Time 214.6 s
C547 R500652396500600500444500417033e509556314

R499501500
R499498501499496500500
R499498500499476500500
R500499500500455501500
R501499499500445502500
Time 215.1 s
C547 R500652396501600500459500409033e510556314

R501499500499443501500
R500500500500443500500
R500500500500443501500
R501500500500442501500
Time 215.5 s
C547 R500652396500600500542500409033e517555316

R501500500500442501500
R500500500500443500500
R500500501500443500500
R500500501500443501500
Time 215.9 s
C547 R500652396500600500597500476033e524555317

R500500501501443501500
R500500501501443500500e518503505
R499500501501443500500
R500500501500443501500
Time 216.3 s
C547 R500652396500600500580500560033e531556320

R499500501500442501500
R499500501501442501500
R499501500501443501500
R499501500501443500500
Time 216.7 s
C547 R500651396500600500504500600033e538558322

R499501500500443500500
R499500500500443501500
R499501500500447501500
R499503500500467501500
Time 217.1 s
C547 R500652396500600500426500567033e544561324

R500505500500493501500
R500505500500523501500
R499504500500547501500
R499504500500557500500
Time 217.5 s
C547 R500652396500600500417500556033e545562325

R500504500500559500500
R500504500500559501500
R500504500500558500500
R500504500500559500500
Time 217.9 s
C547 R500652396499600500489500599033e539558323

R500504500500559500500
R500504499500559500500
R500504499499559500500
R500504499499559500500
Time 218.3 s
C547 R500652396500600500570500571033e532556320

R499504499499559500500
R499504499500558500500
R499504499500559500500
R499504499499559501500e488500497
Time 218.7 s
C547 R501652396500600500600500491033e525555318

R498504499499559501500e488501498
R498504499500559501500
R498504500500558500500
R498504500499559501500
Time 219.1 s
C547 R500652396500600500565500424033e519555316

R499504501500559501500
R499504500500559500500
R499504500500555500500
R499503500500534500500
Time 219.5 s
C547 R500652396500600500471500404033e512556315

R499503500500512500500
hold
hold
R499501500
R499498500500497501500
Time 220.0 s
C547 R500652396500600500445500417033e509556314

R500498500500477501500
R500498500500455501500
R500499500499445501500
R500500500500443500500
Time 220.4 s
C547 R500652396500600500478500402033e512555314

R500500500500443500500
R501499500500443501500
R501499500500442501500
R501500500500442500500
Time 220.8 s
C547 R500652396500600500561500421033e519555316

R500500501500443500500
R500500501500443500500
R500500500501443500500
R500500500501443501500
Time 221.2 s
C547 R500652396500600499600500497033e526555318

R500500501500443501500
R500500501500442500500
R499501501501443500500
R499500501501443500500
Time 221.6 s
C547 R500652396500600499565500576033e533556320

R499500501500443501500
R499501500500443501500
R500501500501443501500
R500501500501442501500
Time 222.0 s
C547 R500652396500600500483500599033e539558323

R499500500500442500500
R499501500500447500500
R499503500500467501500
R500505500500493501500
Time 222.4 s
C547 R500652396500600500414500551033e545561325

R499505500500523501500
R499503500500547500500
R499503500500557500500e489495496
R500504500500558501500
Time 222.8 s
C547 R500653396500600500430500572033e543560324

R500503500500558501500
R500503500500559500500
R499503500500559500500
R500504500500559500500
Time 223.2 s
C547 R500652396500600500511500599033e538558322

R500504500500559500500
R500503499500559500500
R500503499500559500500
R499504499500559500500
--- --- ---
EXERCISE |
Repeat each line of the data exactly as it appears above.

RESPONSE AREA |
Time 214.6 s
C547 R500652396500600500444500417033e509556314

R499501500
R499498501499496500500
R499498500499476500500
R500499500500455501500
R501499499500445502500
Time 215.1 s
C547 R500652396501600500459500409033e510556314

R501499500499443501500
R500500500500443500500
R500500500500443501500
R501500500500442501500
Time 215.5 s
C547 R500652396500600500542500409033e517555316

R501500500500442501500
R500500500500443500500
R500500501500443500500
R500500501500443501500
Time 215.9 s
C547 R500652396500600500597500476033e524555317

R500500501501443501500
R500500501501443500500e518503505
R499500501501443500500
R500500501500443501500
Time 216.3 s
C547 R500652396500600500580500560033e531556320

R499500501500442501500
R499500501501442501500
R499501500501443501500
R499501500501443500500
Time 216.7 s
C547 R500651396500600500504500600033e538558322

R499501500500443500500
R499500500500443501500
R499501500500447501500
R499503500500467501500
Time 217.1 s
C547 R500652396500600500426500567033e544561324

R500505500500493501500
R500505500500523501500
R499504500500547501500
R499504500500557500500
Time 217.5 s
C547 R500652396500600500417500556033e545562325

R500504500500559500500
R500504500500559501500
R500504500500558500500
R500504500500559500500
Time 217.9 s
C547 R500652396499600500489500599033e539558323

R500504500500559500500
R500504499500559500500
R500504499499559500500
R500504499499559500500
Time 218.3 s
C547 R500652396500600500570500571033e532556320

R499504499499559500500
R499504499500558500500
R499504499500559500500
R499504499499559501500e488500497
Time 218.7 s
C547 R501652396500600500600500491033e525555318

R498504499499559501500e488501498
R498504499500559501500
R498504500500558500500
R498504500499559501500
Time 219.1 s
C547 R500652396500600500565500424033e519555316

R499504501500559501500
R499504500500559500500
R499504500500555500500
R499503500500534500500
Time 219.5 s
C547 R500652396500600500471500404033e512556315

R499503500500512500500
hold
hold
R499501500
R499498500500497501500
Time 220.0 s
C547 R500652396500600500445500417033e509556314

R500498500500477501500
R500498500500455501500
R500499500499445501500
R500500500500443500500
Time 220.4 s
C547 R500652396500600500478500402033e512555314

R500500500500443500500
R501499500500443501500
R501499500500442501500
R501500500500442500500
Time 220.8 s
C547 R500652396500600500561500421033e519555316

R500500501500443500500
R500500501500443500500
R500500500501443500500
R500500500501443501500
Time 221.2 s
C547 R500652396500600499600500497033e526555318

R500500501500443501500
R500500501500442500500
R499501501501443500500
R499500501501443500500
Time 221.6 s
C547 R500652396500600499565500576033e533556320

R499500501500443501500
R499501500500443501500
R500501500501443501500
R500501500501442501500
Time 222.0 s
C547 R500652396500600500483500599033e539558323

R499500500500442500500
R499501500500447500500
R499503500500467501500
R500505500500493501500
Time 222.4 s
C547 R500652396500600500414500551033e545561325

R499505500500523501500
R499503500500547500500
R499503500500557500500e489495496
R500504500500558501500
Time 222.8 s
C547 R500653396500600500430500572033e543560324

R500503500500558501500
R500503500500559500500
R499503500500559500500
R500504500500559500500
Time 223.2 s
C547 R500652396500600500511500599033e538558322

R500504500500559500500
R500503499500559500500
R500503499500559500500
R499504499500559500500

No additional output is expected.